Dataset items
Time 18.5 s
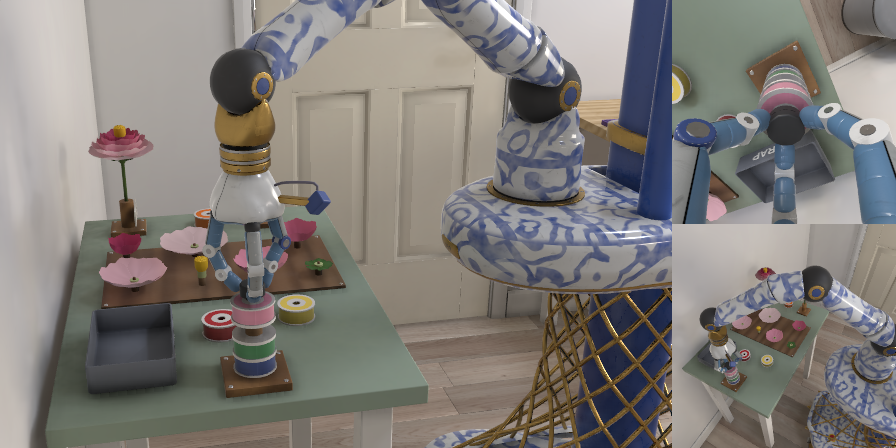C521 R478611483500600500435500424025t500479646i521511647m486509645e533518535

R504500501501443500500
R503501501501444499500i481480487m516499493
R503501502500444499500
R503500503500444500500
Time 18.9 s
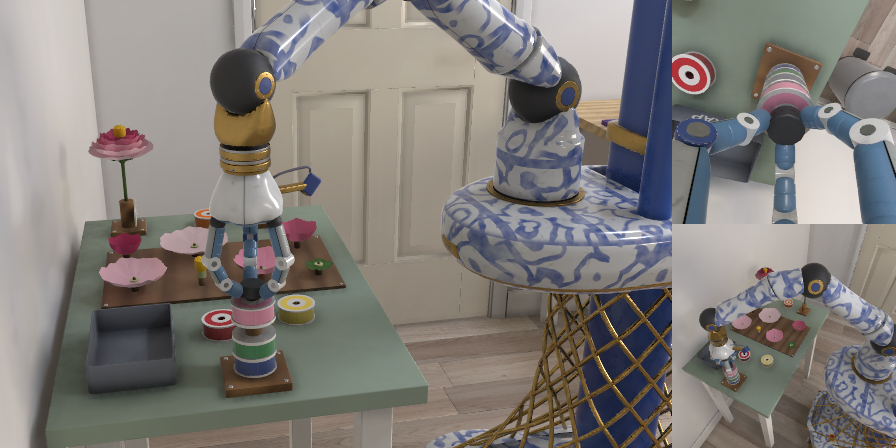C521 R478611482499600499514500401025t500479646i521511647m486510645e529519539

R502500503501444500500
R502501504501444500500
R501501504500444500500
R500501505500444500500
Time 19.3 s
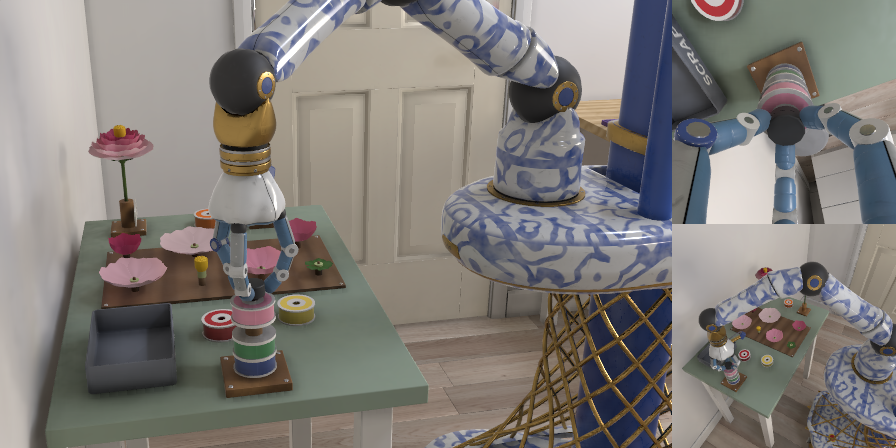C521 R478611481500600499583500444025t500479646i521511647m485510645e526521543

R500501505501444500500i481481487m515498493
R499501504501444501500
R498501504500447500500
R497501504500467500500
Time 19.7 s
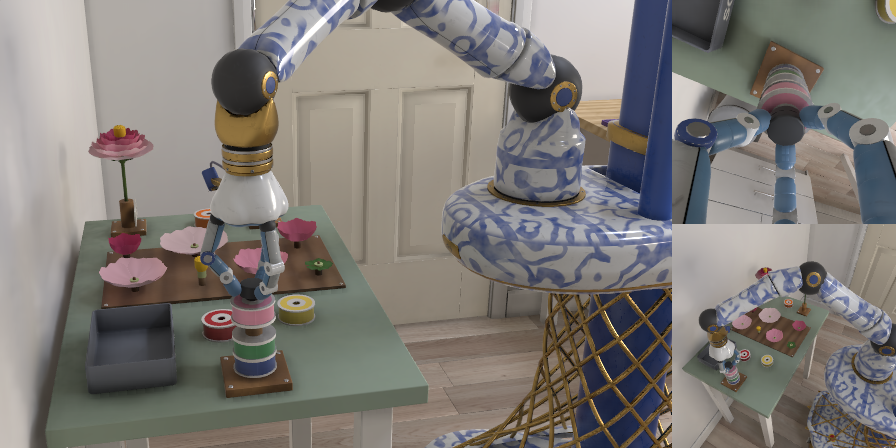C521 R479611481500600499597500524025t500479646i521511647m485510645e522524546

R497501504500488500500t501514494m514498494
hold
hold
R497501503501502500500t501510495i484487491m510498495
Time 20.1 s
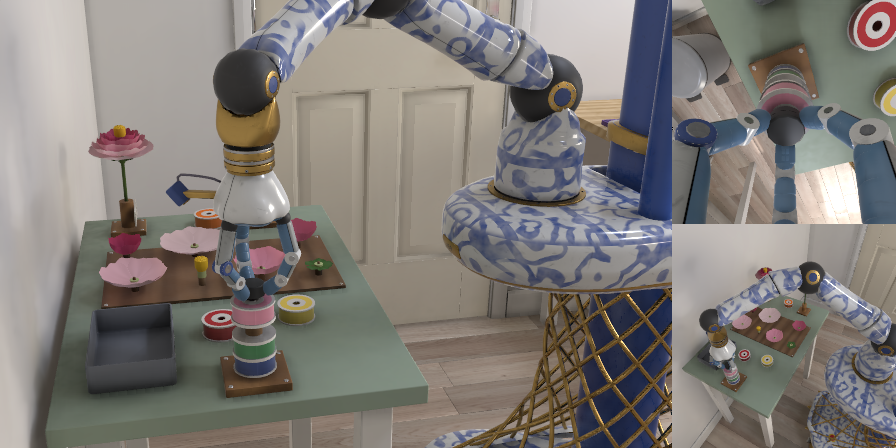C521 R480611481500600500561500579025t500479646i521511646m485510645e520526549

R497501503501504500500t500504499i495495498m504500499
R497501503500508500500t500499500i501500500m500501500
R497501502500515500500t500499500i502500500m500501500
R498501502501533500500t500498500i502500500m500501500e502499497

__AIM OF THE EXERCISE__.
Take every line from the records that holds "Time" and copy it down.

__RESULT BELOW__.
Time 18.5 s
Time 18.9 s
Time 19.3 s
Time 19.7 s
Time 20.1 s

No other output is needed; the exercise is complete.